Ce magistrat a rendu compte des plaidoiries dans le délibéré de la Cour, composée de :
Monsieur Philippe COULANGE, Président
Madame Céline ROBIN-KARRER, Conseillère
Monsieur Jean-Paul PATRIARCHE, Conseiller
Greffier lors des débats : Mme Maria FREDON.

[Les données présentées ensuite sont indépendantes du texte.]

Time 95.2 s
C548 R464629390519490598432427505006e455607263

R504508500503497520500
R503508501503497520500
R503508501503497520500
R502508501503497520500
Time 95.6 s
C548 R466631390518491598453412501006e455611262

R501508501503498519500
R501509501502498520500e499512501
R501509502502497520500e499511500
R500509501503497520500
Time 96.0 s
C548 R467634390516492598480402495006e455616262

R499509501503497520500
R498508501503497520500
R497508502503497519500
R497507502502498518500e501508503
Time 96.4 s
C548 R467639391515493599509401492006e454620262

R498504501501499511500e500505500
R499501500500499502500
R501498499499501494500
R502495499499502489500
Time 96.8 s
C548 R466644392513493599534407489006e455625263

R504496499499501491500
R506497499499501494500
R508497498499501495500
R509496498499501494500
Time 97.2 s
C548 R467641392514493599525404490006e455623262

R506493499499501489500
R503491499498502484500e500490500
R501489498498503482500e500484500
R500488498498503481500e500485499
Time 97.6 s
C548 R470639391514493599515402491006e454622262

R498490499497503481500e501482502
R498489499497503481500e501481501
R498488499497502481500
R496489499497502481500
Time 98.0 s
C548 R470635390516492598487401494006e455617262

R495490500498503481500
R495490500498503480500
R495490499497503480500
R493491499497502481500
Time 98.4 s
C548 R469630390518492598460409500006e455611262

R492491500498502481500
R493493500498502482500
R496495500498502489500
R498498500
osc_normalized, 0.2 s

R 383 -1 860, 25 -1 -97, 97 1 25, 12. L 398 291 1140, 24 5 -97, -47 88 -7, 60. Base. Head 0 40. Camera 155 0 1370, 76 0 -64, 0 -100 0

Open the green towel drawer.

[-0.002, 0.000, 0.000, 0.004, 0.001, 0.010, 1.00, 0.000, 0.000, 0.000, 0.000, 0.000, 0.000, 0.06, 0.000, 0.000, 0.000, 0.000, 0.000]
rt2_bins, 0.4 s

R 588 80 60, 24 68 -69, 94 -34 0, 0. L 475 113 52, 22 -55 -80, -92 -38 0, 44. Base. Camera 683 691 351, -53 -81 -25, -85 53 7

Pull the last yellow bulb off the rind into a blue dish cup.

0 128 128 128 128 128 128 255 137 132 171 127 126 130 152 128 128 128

Les parties ont été avisées que le prononcé de la décision aurait lieu par mise à disposition au greffe le 13 Septembre 2023.
ARRÊT
Rendu par défaut, prononcé par mise à disposition au greffe le 13 Septembre 2023, signé par Monsieur Philippe COULANGE, Président et Madame Maria FREDON, greffière auquel la minute de la décision a été remise par le magistrat signataire.
***
La SCI KESA est propriétaire du lot n°114 au sein de la copropriété LE PLAZA, sise [Adresse 2] à [Localité 1] dont le syndic est le Cabinet GRAMMATICO.
La SCI KESA ayant été négligente dans le paiement de ses charges depuis le mois d'avril 2018 malgré l'envoi de décomptes de charges et appels de fond, le Syndicat des copropriétaires (SDC) de la copropriété LE PLAZA lui a adressé deux courriers de mise en demeure en la forme recommandée en date du 05 août 2019 et du 17 septembre 2019 faisant état d'un arriéré de charges d'un montant de 2.792,50 euros.
Par exploit d'huissier en date du 18 février 2020, le SDC de la copropriété LE PLAZA a fait assigner la SCI KESA devant le Tribunal Judiciaire de NICE aux fins de la voir condamnée à lui payer les sommes de 8.252,57 euros outre les intérêts au taux légal à compter de la mise en demeure du 17 août 2019, de 183 euros au titre des frais de l'article 10-1 de la Loi du 10 juillet 1965, de 1.000 euros au titre de dommages et intérêts et de 1.000 euros sur le fondement de l'article 700 du Code de procédure civile, outre les dépens.
Par jugement rendu le 15 janvier 2021, le Tribunal Judiciaire de NICE a débouté le SDC de la copropriété LE PLAZA de l'ensemble de ses demandes au motif que celui-ci n'a pas produit les appels de fonds et l'a condamné aux dépens.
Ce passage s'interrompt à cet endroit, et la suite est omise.